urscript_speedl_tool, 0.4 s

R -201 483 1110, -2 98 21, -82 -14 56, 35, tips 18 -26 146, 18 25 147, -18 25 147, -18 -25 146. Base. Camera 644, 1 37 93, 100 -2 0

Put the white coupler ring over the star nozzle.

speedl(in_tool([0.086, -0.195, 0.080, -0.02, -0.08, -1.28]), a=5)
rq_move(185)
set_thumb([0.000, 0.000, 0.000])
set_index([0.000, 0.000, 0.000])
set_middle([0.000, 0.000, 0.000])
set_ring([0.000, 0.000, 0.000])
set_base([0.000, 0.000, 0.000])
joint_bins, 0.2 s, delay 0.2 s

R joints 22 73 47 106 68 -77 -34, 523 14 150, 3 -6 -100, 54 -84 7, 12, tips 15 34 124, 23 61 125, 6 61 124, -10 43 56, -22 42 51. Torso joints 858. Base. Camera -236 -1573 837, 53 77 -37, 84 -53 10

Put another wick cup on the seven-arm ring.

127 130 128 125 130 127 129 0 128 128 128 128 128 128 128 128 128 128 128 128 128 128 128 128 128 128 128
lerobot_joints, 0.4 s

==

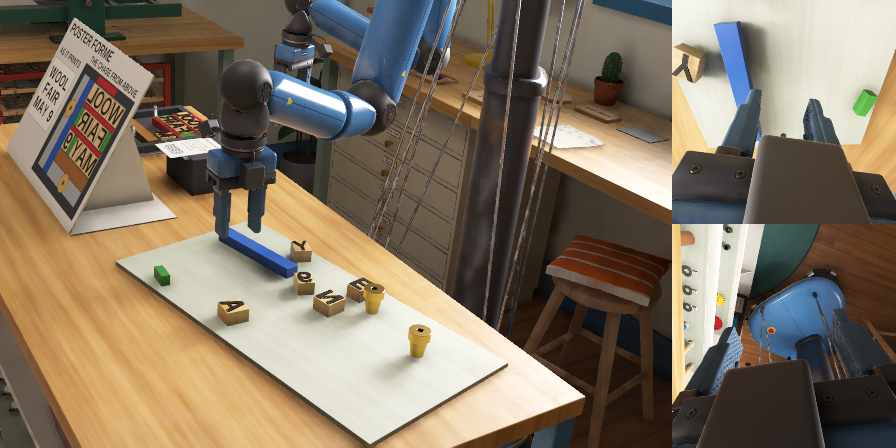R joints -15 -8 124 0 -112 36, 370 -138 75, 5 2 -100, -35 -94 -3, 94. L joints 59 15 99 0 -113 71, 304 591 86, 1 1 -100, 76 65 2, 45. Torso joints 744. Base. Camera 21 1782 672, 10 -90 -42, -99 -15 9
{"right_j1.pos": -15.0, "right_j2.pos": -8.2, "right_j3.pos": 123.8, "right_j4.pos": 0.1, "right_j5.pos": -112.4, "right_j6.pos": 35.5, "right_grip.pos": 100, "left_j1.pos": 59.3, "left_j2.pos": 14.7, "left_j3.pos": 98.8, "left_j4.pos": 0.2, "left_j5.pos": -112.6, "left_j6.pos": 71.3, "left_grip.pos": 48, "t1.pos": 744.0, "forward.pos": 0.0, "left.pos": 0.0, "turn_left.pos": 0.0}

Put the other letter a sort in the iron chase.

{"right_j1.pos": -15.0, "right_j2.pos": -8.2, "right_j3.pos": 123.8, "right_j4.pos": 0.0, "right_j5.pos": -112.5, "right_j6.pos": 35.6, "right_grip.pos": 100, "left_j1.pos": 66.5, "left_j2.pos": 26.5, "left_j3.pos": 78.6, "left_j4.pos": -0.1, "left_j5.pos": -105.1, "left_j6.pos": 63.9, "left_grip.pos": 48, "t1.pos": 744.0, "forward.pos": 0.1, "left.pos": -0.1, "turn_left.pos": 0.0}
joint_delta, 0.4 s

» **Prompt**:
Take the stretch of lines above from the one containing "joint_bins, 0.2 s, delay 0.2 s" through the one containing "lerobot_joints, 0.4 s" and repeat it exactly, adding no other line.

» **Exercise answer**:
joint_bins, 0.2 s, delay 0.2 s

R joints 22 73 47 106 68 -77 -34, 523 14 150, 3 -6 -100, 54 -84 7, 12, tips 15 34 124, 23 61 125, 6 61 124, -10 43 56, -22 42 51. Torso joints 858. Base. Camera -236 -1573 837, 53 77 -37, 84 -53 10

Put another wick cup on the seven-arm ring.

127 130 128 125 130 127 129 0 128 128 128 128 128 128 128 128 128 128 128 128 128 128 128 128 128 128 128
lerobot_joints, 0.4 s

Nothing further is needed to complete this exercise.